Concatenate 2 Datasets
I’ll use the ‘Add Rows’ component for this case. And I’ll drag them from the bottom point to input points of the ‘Add Rows’ component. I did so because they had the same columns. Actually, we could use them without concatenating but I wanted to show how we can concatenate 2 datasets. We’ll separate it again into 2 datasets as, test and train datasets.
If you hover on the bottom point of the Add Rows component after clicking the ‘Run’ button you can see the ‘Visualize’ option. If you use it, you will see 1000 rows. If you did the same thing for 2 datasets, you’ll see 300 and 700 rows respectively.
Now we need to split the dataset into 2 parts, train, test data. We will train the model with the train dataset and we will evaluate the model’s score with the test dataset. I’ll use the ‘Split Data’ component for splitting the dataset. I drag and drop the component under the ‘Add Rows’ component and I drag the point at the bottom of the ‘Add Rows’ to the ‘Split Data’ component.
We can set a percentage that how much percentage will be training data from the right side. In this case, I set %75 (0.75) of the main dataset for trainig data and the test data will be %25. ML Studio divided it into 2 datasets.
There are 2 output points, 1st and 2nd. We use 1st for the train dataset and 2nd for the test dataset.
We split our dataset successfully. Now we need to train a model. I’m going to use the ‘Train Model’ and ‘Linear Regression’ components.

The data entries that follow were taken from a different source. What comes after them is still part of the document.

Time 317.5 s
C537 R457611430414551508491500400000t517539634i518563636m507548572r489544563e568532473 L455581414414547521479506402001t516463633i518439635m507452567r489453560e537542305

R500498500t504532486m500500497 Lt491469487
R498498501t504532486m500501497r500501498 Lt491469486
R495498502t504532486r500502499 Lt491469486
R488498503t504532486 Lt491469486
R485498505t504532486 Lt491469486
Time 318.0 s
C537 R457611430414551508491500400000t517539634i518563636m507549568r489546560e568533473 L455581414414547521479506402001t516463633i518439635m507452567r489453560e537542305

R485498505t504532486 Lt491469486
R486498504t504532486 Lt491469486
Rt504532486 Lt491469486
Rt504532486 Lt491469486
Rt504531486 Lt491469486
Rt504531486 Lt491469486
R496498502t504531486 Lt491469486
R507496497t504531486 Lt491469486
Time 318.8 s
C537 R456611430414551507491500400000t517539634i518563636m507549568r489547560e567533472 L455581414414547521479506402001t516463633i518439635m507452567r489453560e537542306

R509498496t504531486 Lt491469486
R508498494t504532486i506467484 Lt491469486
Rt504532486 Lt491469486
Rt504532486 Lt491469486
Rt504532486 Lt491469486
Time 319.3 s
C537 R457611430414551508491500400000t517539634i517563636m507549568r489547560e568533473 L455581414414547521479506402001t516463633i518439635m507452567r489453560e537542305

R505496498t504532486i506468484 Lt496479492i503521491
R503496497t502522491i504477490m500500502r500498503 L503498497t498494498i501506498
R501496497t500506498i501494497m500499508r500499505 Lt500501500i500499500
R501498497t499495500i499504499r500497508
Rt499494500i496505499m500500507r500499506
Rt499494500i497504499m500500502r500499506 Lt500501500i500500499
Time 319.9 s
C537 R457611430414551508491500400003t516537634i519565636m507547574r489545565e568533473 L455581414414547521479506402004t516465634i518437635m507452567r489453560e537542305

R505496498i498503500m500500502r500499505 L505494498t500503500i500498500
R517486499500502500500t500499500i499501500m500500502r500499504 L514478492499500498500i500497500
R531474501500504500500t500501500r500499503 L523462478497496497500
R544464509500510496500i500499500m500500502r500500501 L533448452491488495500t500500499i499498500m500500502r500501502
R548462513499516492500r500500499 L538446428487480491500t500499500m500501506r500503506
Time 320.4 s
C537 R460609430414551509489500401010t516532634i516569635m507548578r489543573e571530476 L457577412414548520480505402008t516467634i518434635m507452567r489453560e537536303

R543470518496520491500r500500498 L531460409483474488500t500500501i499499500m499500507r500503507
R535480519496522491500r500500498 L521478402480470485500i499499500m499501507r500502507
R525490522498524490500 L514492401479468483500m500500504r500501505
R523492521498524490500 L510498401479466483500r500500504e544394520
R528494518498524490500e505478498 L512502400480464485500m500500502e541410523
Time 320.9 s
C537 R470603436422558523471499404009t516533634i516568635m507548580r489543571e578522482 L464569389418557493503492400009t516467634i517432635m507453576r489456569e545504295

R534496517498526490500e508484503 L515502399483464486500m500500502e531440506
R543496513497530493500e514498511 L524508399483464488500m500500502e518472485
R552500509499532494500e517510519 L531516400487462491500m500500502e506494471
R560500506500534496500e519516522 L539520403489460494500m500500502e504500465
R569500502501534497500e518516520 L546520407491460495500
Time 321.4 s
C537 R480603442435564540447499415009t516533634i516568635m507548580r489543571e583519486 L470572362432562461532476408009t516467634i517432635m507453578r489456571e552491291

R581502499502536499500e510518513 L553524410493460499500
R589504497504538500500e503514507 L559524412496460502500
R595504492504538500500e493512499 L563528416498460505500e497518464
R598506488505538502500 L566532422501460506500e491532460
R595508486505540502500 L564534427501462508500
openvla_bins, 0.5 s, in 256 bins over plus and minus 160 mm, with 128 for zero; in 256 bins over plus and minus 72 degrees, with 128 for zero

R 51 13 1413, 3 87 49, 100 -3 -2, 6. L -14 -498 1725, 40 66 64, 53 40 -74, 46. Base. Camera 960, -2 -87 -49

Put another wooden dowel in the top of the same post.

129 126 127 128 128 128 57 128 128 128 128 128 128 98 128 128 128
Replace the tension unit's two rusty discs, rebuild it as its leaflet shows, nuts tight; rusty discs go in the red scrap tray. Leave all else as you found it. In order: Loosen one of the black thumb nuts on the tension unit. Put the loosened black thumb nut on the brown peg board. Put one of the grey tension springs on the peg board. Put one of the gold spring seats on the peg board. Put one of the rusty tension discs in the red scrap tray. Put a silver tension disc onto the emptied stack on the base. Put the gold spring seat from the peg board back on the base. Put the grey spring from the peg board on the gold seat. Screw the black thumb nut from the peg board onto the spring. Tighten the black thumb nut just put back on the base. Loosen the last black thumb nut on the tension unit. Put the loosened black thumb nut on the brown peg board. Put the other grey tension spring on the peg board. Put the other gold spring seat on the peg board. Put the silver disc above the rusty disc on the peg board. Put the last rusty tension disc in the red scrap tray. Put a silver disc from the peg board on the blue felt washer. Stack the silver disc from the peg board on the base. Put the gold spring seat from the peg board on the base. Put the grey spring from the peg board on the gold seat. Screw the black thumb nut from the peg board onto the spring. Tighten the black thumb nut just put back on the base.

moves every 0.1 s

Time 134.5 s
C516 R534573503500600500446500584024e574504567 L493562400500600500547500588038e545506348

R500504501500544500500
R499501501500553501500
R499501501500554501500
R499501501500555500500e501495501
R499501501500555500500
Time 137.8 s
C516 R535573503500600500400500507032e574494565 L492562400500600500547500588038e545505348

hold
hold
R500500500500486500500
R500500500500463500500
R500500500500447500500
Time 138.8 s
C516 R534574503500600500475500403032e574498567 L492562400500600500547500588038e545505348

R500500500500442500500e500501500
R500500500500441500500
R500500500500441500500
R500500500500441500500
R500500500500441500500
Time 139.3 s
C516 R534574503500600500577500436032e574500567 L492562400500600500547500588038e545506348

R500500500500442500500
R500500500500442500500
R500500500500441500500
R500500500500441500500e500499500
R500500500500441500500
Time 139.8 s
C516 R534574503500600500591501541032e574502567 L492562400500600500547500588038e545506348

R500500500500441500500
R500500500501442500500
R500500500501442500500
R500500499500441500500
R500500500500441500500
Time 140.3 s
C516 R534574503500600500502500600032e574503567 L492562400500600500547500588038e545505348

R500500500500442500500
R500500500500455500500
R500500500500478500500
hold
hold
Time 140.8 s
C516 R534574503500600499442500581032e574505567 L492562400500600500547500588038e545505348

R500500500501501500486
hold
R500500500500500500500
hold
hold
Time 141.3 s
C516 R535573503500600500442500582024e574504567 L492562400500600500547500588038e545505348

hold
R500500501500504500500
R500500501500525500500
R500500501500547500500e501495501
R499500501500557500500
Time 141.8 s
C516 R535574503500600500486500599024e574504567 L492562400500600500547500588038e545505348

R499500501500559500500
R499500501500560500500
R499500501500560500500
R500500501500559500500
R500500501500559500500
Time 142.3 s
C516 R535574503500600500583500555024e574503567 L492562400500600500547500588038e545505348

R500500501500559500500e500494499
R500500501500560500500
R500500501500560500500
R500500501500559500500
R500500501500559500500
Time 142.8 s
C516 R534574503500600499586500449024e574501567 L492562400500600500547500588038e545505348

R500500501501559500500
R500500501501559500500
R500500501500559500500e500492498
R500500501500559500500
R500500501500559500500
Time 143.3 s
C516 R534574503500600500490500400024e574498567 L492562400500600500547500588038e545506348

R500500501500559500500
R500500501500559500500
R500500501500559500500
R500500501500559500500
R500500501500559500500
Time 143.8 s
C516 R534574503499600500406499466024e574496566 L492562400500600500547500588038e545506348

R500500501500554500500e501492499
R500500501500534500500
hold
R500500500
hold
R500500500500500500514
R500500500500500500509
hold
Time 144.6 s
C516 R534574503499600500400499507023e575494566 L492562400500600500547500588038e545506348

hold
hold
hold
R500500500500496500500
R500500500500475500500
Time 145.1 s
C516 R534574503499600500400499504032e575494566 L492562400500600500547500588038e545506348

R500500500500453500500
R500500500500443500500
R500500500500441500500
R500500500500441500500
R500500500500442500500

I’ll combine the ‘Train Model’ component’s 2nd input point with the 1st output point of the ‘Split Data’ component. After that, I’ll combine the ‘Train Model’ component’s 1st input with the output point of the ‘Linear Regression’ component. And I’ll choose the ‘y’ column from the ‘Train Model’. For our case, we will try to predict the ‘y’ by using the ‘x’.
Scoring the Model
We have already created our model. Now we need to score (test) our model. I am going to use the ‘Score Model’ component. As you probably remember we have the test dataset which we’ll use now. I’ll combine the ‘Train Model’ component’s output with the 1st input point of the ‘Score Model’ component, and the ‘Score Model’ component’s 2nd input point with the 2nd output with the ‘Split Data’ component.
We can see predicted values under the ‘Scored Label’ column.
Evaluating the Model
Now we can evaluate the model. For this, I’ll use the ‘Evaluate Model’ component. I’ll combine the output point of the ‘Score Model’ component with 1st input point of the ‘Evaluate Model’ component.
If we hover on the output point of the ‘Evaluate Model’ component, we can see the ‘Visualize’ button.
I hope this story was helpful and you enjoyed it. As I said, my machine learning journey is not long. I’m playing with these programmes like ML Studio for understanding the core of machine learning. I wanted to introduce Azure ML Studio to you.